Question
Two parallel lines $l$ and $m$ are intersected by a transversal $p$. Show that the quadrilateral formed by the bisectors of interior angles is a rectangle.
✓
Answer
Here, it is given that $QR \parallel PS$ and transversal $p$ intersects them at points $A$ and $C$ respectively.
The bisectors of $\angle ACR$ and $\angle SAC$ intersect at $D$ and the bisectors of $\angle PAC$ and $\angle ACQ$ intersect at $B.$
We have to prove that quadrilateral$\text{ABCD}$ is a rectangle.
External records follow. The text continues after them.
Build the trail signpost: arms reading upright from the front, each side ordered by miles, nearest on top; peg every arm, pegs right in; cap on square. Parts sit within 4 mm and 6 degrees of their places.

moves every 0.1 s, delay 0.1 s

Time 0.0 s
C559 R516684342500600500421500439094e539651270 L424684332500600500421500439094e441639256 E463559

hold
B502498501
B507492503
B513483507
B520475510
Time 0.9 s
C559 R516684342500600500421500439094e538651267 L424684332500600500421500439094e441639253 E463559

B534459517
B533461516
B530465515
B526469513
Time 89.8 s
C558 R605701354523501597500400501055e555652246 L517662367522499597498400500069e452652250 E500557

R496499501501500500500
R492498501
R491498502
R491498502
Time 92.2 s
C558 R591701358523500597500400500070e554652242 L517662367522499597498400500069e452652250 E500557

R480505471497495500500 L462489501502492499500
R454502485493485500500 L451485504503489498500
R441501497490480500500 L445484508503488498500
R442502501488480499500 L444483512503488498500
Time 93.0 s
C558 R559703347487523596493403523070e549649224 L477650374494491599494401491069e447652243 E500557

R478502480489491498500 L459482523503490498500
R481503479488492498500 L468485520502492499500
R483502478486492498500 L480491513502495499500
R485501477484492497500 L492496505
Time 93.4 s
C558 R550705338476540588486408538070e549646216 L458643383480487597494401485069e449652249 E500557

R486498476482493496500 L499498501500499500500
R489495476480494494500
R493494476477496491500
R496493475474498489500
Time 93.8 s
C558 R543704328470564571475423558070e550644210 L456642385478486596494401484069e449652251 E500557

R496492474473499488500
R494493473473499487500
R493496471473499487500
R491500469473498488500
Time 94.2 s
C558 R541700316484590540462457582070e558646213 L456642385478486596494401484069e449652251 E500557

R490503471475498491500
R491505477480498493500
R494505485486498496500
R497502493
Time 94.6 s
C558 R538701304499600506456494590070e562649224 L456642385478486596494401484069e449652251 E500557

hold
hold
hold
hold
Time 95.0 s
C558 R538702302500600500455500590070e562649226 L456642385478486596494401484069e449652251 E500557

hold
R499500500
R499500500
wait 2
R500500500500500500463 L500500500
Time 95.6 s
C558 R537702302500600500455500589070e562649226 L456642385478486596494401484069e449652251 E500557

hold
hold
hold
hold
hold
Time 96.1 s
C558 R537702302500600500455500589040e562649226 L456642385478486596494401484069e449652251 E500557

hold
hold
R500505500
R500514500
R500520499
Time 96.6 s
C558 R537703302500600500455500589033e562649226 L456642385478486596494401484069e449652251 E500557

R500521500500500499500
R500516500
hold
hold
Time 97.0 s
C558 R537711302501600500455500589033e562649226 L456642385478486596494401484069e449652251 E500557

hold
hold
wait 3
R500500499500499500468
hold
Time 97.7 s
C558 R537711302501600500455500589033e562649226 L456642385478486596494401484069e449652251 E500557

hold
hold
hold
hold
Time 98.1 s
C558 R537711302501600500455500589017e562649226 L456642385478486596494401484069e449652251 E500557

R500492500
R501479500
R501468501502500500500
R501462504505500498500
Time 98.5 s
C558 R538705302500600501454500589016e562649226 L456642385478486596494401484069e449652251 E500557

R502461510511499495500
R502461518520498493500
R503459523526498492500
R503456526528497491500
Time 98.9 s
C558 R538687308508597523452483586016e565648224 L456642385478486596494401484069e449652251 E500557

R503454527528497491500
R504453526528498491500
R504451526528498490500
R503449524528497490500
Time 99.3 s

From the given figure, we have
$\angle PAC = \angle ACR [$Alternate angles as $l \parallel m$ and $p$ is a transversal$]$
So, $\frac{1}{2} \angle PAC = \frac{1}{2} \angle ACR$
i.e., $\angle BAC = \angle ACD$
These form a pair of alternate angles for lines $AB$ and $DC$ with $AC$ as a transversal and they are equal also.
So$, AB \parallel DC$
Similarly $, BC \parallel AD [$Considering $\angle ACB$ and $\angle CAD]$
Therefore, quadrilateral $\text{ABCD}$ is a parallelogram
Also, $\angle PAC + \angle CAS = 180^\circ [$ by the property of Linear pair$]$
So, $\frac{1}{2} \angle PAC + \frac{1}{2} \angle CAS = \frac{1}{2} \times 180^\circ = 90^\circ$
or, $\angle BAC + \angle CAD = 90^\circ$
or, $\angle BAD = 90^\circ$
So, $\text{ABCD}$ is parallelogram in which one angle $(\angle BAD )$ is $90^\circ$.
Therefore, $\text{ABCD}$ is a rectangle.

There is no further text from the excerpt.